The explanation offered by Copernicus, of the motions of the inferior planets, differed again in form from that of the others. He here introduced what was called a hypocycle, which, in fact, was nothing but a deferent not including the sun, round which the centre of the orbit revolved. An epicycle in addition to the hypocycle was introduced into Mercury's orbit. In this epicycle he was not supposed to revolve, but to librate, or move up and down in its diameter. Copernicus had recourse to this complication to satisfy an erroneous assertion of Ptolemy with regard to some of Mercury's inequalities. He also retained the oscillatory motions ascribed by Ptolemy to the planes of the epicycles, in order to explain the unequal latitudes observed at the same distance from the nodes, or intersections of the orbit of the planet with the ecliptic. Into this intricacy, also, he was led by placing too much confidence in Ptolemy's observations, which he was unable to satisfy by an unvarying obliquity.

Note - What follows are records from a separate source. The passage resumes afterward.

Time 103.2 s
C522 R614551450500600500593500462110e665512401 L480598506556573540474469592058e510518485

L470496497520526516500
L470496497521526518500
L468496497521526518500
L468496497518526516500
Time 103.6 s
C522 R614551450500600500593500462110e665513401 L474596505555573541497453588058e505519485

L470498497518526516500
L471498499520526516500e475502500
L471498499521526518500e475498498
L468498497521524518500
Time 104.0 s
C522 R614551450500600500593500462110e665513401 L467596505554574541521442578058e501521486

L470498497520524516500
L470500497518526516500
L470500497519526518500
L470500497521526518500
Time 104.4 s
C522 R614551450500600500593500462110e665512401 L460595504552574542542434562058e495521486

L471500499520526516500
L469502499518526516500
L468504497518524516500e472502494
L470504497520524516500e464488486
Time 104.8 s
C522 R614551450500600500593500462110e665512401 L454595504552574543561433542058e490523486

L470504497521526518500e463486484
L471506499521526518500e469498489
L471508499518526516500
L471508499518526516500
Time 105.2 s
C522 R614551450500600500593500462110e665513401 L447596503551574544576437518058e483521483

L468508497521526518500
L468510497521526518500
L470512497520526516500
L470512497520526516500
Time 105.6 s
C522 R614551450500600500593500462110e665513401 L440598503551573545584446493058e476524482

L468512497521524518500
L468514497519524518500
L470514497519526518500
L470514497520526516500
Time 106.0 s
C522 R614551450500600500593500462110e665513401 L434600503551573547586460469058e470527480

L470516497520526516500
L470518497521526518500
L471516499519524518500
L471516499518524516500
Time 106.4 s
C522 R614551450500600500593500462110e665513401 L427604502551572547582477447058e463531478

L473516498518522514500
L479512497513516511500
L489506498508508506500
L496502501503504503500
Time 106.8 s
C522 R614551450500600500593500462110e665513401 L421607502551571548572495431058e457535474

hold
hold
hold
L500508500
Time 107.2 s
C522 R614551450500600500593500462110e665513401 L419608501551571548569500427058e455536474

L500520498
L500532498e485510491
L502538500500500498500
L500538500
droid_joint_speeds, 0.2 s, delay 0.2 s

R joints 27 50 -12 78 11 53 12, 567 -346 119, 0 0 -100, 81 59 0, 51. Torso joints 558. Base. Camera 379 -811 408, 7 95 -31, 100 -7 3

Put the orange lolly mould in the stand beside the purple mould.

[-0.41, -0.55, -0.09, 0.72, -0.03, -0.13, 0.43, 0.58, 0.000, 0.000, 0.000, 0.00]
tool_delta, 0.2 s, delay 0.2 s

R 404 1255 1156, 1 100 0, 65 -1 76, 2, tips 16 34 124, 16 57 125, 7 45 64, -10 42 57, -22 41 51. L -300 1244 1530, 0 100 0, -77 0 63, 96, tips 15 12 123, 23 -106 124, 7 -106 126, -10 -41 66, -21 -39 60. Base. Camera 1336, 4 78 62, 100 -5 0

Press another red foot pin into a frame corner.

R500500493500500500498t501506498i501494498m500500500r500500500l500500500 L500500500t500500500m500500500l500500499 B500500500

Other very important errors, such as his belief that the line of nodes always coincided with the line of apsides, or places of greatest and least distance from the central body, (whereas, at that time, in the case of Mars, for instance, they were nearly 90° asunder,) prevented him from accurately representing many of the celestial phenomena.

These brief details may serve to show that the adoption or rejection of the theory of Copernicus was not altogether so simple a question as sometimes it may have been considered. It is, however, not a little remarkable, while it is strongly illustrative of the spirit of the times, that these very intricacies, with which Kepler's theories have enabled us to dispense, were the only parts of the system of Copernicus that were at first received with approbation. His theory of Mercury, especially, was considered a masterpiece of subtle invention. Owing to his dread of the unfavourable judgment he anticipated on the main principles of his system, his work remained unpublished during forty years, and was at last given to the world only just in time to allow Copernicus to receive the first copy of it a few hours before his death.

FOOTNOTES:

[187] By "the opposite direction" is meant, that while the motion in the circumference of one circle appeared, as viewed from its centre, to be from left to right, the other, viewed from its centre, appeared from right to left. This must be understood whenever these or similar expressions are repeated.

[188] Venus Mercuriusque, licet ortus occasusque quotidianos ostendunt, tamen eorum circuli terras omnino non ambiunt, sed circa solem laxiore ambitu circulantur. Denique circulorum suorum centron in sole constituunt.—De Nuptiis PhilologiÆ et Mercurii. VicentiÆ. 1499.